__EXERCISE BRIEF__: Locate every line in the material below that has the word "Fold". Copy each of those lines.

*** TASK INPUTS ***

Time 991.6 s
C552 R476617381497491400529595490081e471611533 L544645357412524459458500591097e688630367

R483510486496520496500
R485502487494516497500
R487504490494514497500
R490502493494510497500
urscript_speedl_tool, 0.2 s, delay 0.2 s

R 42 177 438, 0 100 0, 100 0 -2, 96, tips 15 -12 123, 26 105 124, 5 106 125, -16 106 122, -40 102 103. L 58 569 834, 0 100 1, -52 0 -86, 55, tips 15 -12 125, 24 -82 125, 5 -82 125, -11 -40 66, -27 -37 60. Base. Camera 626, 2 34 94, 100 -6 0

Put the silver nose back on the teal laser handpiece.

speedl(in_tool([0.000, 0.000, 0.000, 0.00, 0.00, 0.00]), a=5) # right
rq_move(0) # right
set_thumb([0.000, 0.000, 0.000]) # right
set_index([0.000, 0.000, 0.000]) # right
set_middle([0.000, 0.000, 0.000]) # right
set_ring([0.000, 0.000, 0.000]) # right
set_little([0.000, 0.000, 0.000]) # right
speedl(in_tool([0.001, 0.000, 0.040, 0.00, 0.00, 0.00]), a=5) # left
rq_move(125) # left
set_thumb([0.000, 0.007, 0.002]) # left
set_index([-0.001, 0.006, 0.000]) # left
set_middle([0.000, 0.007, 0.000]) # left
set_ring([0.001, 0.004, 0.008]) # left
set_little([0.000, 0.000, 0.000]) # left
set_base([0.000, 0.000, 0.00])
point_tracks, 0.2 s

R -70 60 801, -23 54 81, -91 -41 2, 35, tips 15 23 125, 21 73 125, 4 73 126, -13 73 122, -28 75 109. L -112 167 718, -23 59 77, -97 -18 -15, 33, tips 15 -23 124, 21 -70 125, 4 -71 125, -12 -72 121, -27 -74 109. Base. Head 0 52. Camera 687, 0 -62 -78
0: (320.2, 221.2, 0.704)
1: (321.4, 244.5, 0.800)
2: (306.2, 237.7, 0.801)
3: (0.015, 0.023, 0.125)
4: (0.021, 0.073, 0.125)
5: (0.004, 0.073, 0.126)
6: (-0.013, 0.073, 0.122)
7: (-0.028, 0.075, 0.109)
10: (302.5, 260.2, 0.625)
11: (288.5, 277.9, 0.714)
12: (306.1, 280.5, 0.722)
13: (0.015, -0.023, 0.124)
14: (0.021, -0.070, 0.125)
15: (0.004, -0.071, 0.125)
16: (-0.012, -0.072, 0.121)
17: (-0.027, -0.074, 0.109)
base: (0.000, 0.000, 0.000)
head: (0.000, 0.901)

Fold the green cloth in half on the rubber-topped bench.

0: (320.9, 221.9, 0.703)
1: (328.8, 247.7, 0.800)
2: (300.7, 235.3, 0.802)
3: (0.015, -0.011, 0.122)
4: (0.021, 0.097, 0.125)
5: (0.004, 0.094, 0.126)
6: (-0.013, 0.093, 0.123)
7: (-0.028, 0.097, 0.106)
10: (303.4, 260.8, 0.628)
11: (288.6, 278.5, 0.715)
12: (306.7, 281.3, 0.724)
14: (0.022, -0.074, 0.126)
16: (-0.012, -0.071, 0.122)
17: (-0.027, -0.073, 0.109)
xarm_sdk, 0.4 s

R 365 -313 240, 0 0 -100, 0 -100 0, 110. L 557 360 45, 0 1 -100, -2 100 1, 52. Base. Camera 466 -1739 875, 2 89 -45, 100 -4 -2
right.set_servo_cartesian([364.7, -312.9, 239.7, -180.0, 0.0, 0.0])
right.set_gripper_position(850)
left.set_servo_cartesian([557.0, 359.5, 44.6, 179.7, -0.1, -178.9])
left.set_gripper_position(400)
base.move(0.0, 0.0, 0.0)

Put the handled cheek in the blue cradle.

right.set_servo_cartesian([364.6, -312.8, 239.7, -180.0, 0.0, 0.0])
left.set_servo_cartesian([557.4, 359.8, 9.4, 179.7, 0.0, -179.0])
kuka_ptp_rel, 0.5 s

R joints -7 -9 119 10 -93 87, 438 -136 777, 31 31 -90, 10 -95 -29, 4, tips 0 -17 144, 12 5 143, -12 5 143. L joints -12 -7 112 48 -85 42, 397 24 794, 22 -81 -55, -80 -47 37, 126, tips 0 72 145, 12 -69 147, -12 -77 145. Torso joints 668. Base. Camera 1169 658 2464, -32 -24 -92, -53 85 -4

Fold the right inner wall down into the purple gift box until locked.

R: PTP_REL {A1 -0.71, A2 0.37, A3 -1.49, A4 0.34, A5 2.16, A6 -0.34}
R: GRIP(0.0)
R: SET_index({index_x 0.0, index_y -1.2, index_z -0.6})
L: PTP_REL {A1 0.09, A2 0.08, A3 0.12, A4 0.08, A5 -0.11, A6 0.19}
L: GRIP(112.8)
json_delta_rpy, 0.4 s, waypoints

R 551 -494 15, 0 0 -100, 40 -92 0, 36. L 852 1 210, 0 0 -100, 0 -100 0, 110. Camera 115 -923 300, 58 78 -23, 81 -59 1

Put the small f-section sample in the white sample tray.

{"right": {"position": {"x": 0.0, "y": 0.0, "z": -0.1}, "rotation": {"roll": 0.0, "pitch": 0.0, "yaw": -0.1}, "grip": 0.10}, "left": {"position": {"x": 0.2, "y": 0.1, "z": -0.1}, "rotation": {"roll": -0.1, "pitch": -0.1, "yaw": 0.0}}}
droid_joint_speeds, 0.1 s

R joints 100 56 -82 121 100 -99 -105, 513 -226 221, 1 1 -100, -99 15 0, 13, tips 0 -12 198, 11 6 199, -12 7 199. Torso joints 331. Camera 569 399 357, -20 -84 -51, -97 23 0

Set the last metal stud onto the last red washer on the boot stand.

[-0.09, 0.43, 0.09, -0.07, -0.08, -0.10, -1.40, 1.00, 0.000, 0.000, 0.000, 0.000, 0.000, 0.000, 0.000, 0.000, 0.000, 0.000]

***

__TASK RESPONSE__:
Fold the green cloth in half on the rubber-topped bench.
Fold the right inner wall down into the purple gift box until locked.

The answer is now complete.